Scotland’s Cairn Energy to share Catcher benefits in Premier’s new £1.5bn N. Sea oil field

Premier Oil. Natuna Field. Indonesia 2011The UK government has given the go-ahead for FTSE-listed Premier Oil to develop the Catcher oil field in the North Sea – creating up to 1,000 new jobs.

The Premier-operated Catcher area, located in the UK Central North Sea, is expected to produce 96 million barrels of oil equivalent with a peak production rate of around 50,000 barrels of oil per day.

The project will entail the drilling of 22 subsea wells (14 producers and 8 water injectors) on the Catcher, Varadero and Burgman fields which will be tied back to a leased FPSO. The oil will be offloaded by tankers while the gas will be exported through the SEGAL facilities.   

All major service contracts have been awarded and the first oil is due to be pumped out by mid-2017.  

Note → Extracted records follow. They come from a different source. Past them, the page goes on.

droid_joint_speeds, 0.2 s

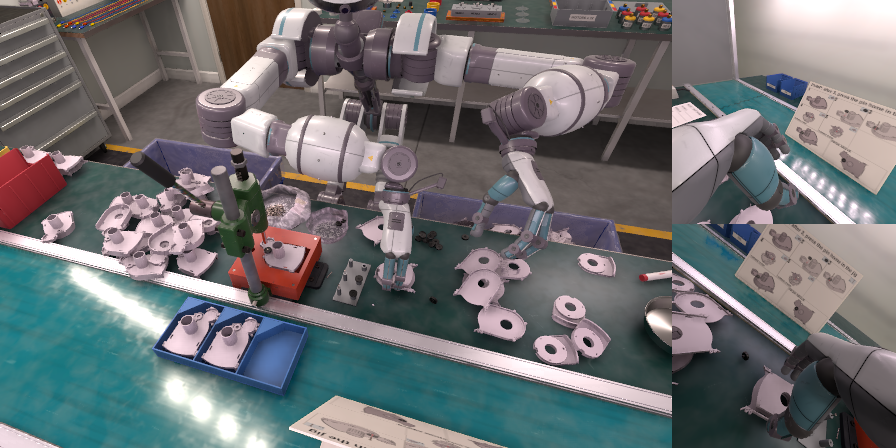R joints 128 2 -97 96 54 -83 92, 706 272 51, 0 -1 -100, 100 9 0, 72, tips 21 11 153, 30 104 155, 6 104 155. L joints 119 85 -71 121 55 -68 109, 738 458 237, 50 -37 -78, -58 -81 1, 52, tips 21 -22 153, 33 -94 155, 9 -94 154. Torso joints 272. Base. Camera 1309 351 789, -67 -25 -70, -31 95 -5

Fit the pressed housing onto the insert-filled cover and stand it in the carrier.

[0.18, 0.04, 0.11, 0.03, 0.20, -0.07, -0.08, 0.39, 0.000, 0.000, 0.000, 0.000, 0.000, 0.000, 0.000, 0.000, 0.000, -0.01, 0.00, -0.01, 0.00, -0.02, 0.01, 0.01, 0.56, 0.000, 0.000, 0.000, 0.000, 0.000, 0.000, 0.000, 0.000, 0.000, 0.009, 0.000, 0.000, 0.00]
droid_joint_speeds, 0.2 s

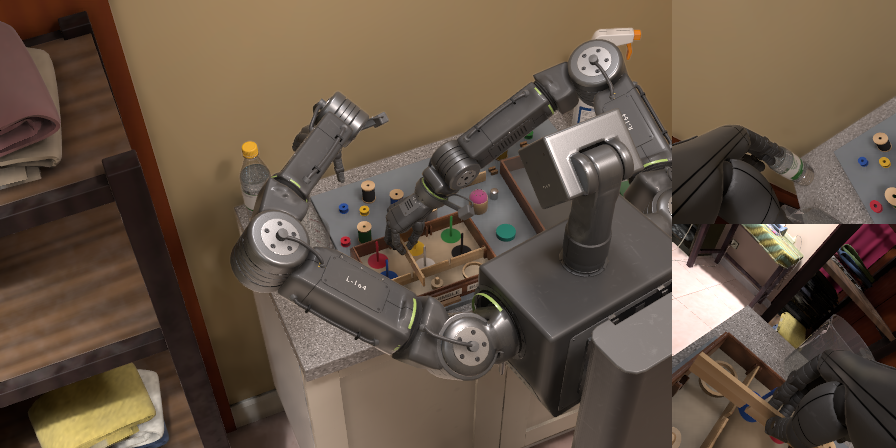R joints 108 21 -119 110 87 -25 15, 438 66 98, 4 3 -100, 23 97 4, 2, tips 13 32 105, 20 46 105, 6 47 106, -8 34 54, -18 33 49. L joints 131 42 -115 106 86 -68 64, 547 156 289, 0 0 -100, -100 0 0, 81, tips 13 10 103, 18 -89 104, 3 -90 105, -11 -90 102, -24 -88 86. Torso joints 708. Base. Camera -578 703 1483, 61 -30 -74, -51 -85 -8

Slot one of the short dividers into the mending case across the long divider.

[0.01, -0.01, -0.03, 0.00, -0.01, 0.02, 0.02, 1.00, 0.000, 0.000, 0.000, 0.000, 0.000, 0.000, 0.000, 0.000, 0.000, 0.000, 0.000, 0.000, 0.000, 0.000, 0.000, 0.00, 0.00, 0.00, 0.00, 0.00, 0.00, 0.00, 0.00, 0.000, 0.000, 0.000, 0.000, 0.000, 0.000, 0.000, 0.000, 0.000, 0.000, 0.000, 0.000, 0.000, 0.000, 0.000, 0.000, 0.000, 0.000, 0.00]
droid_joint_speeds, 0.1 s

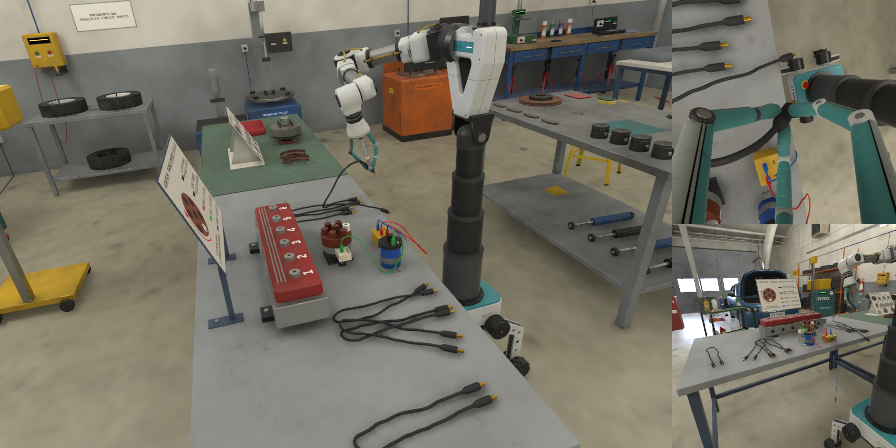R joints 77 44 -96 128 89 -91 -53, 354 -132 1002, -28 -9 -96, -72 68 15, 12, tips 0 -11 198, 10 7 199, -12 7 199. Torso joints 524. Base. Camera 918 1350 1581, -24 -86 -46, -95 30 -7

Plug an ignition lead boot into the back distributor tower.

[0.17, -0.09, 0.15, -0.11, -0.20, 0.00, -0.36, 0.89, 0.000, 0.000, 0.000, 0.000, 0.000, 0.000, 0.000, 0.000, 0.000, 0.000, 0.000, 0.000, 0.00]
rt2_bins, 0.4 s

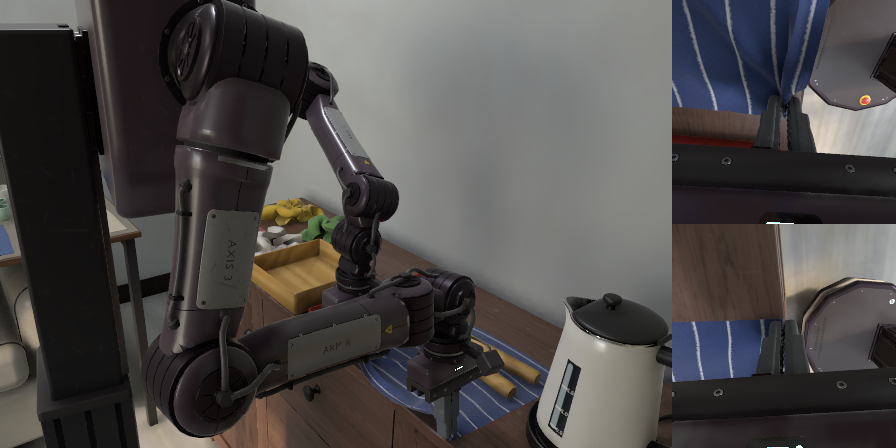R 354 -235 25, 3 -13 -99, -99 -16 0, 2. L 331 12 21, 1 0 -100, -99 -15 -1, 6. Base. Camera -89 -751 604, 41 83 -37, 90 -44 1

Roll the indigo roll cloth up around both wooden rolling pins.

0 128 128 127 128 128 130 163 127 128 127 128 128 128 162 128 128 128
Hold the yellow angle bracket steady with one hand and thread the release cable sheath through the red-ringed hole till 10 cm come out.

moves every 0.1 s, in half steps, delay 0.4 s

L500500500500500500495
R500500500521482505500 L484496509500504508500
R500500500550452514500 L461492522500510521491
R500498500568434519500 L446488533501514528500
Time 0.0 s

Michael Fallon, Minister of State for Energy, said: “The Catcher development shows that there continues to be an extraordinary level of interest in North Sea oil and gas, which is excellent news for industry and for the whole of the UK. The project represents over £1bn of investment and almost all of the subsea expertise and equipment needed for this development is being supplied by British companies right across the country.”

Simon Lockett, Chief Executive Officer, said: “Having discovered Catcher in 2010, we are extremely pleased to have brought the Catcher area through the development approval process. Once on-stream this project, which has been facilitated by the government’s small field allowances, will underpin our growing cash flows.”  

Scottish Energy Minister Fergus Ewing added: “This announcement follows a number of significant investment announcements made recently, which is testament to the confidence that exists in the sector.

“Scotland’s industry-led Oil and Gas strategy sets out an overall theme of maximising resource recovery through a focus on industry led innovation, skills and supply chain growth.

“With up to 24 billion recoverable barrels with a potential wholesale value of £1.5 trillion, more than half of the resources in the North Sea, by value, are still to be extracted. It is clear that the industry will make an important contribution to the Scottish economy for decades to come.”